Late former prime minister is the latest to be accused of historical sexual abuse
Claims that a former British prime minister may have molested a young boy have triggered five separate police inquiries.
Edward Heath is alleged to have assaulted the unnamed 12-year-old in 1961, when he was a senior minister negotiating his country’s entry into the European Economic Area, a precursor to the EU.
No incident was reported to authorities at the time. The claims only surfaced this week, half a century later, when a retired detective claimed police stopped investigating a brothel keeper who threatened to reveal Heath was involved in child sexual abuse.
The former prime minister, who died aged 89 in 2005, was a lifelong bachelor and widely rumoured to be gay, although there have been few previous claims that he sexually abused anyone.
Heath is the latest in a long list of British politicians and entertainers from the 1960s and 70s alleged to have committed sex offences. Some figures have been successfully prosecuted, including the television personality Rolf Harris, 85, jailed for five years in 2014 for indecently assaulting four underage girls.
Other allegations only came to light after the offender died, as with the former Liberal parliamentarian Cyril Smith, who physically and sexually abused dozens of boys in the 1970s and 80s. He died in 2010 and was never prosecuted, despite repeated complaints by victims to police during his lifetime.
This week’s allegations concerning Heath prompted four police forces to launch investigations involving the former prime minister. They include Operation Midland, which is examining reports that a group of powerful men abused boys around London and southern England in the 1970s and 80s.

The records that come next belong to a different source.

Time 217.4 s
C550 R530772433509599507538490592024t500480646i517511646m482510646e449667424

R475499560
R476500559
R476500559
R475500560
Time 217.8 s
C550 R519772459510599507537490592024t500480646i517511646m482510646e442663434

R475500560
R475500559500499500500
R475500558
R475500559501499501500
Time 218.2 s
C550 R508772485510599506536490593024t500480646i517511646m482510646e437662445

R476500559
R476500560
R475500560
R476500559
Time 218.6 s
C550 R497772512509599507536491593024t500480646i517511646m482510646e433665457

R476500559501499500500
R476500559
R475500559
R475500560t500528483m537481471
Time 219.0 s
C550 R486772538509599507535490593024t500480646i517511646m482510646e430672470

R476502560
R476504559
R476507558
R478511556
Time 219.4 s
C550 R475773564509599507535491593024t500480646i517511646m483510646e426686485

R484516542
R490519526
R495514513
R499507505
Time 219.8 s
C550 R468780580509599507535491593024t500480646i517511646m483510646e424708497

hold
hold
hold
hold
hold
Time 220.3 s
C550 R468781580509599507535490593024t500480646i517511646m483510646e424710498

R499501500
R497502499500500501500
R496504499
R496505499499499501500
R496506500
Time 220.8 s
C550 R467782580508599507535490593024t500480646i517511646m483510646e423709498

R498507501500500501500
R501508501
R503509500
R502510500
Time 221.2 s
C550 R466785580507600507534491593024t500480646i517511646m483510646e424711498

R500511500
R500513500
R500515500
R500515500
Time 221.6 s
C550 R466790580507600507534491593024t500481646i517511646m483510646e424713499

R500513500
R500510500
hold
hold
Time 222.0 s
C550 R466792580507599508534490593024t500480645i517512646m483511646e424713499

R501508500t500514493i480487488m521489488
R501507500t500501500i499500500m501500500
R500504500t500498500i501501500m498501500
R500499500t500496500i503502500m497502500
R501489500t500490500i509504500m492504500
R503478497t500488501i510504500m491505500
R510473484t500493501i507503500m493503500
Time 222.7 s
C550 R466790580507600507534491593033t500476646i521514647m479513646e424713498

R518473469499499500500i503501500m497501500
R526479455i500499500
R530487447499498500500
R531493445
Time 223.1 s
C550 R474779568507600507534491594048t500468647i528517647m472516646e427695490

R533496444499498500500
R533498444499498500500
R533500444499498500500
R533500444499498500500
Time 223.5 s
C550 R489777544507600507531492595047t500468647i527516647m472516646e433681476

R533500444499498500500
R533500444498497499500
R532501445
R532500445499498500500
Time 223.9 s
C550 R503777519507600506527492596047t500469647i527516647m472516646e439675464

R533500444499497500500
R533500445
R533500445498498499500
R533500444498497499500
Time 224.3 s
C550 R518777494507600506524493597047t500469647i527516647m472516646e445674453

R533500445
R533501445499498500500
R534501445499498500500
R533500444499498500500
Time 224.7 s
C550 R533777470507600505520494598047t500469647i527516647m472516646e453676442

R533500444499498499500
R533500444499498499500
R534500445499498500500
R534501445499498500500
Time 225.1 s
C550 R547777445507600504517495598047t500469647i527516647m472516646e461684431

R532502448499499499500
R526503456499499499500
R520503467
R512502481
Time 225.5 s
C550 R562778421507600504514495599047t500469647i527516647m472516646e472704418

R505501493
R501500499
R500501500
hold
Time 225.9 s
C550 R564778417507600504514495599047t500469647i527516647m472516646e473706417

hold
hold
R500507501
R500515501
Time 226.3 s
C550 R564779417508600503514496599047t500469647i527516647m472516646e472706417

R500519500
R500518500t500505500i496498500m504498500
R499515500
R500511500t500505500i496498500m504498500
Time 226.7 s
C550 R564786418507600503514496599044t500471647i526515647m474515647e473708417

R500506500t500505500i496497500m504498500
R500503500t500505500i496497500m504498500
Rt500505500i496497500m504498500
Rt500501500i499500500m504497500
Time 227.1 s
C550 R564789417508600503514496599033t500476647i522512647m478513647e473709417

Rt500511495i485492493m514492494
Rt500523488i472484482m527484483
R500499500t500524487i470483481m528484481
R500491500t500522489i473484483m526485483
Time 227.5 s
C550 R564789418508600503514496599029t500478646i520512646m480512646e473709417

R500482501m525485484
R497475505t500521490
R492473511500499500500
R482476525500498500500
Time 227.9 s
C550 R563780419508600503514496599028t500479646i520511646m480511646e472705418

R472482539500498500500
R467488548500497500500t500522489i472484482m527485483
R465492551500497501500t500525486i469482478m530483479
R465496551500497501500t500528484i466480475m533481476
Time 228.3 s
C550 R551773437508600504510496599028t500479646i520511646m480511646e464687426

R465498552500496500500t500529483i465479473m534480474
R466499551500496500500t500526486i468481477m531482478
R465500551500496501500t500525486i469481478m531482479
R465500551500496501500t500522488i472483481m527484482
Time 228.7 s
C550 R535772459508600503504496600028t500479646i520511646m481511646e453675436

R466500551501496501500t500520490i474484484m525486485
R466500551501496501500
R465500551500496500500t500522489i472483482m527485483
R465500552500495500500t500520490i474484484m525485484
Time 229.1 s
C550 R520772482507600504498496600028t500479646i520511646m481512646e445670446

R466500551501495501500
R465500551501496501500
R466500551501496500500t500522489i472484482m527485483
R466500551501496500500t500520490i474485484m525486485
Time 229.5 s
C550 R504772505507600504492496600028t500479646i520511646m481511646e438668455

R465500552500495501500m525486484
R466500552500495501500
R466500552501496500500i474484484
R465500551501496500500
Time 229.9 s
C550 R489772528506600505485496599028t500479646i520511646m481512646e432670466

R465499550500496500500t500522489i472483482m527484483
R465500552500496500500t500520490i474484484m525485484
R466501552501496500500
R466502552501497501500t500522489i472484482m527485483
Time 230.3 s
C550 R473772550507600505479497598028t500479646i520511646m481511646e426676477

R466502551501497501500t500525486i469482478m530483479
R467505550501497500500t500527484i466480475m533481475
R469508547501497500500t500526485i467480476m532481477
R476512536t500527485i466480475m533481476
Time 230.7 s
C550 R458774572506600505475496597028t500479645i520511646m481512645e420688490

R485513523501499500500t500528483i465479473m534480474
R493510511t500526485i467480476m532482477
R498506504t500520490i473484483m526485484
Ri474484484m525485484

A fifth inquiry is looking into the claims Wiltshire Police aborted its investigation following the brothel keeper’s apparent threat.
Tom Watson, an opposition politician, said in a blog post for the Huffington Post that Britain needed a new national police unit to deal with child sex abuse cases.
“Only then will the chances of intelligence failures be minimised,” he wrote.
Other sources were less convinced by the claims against Heath.
“There is an unedifying whiff of Salem about all of this” wrote the right-leaning Daily Telegraph in an editorial that referenced the trials of people accused of witchcraft in the 17th century. “On such flimsy evidence the reputation of one of the country’s most prominent public figures is being trashed.”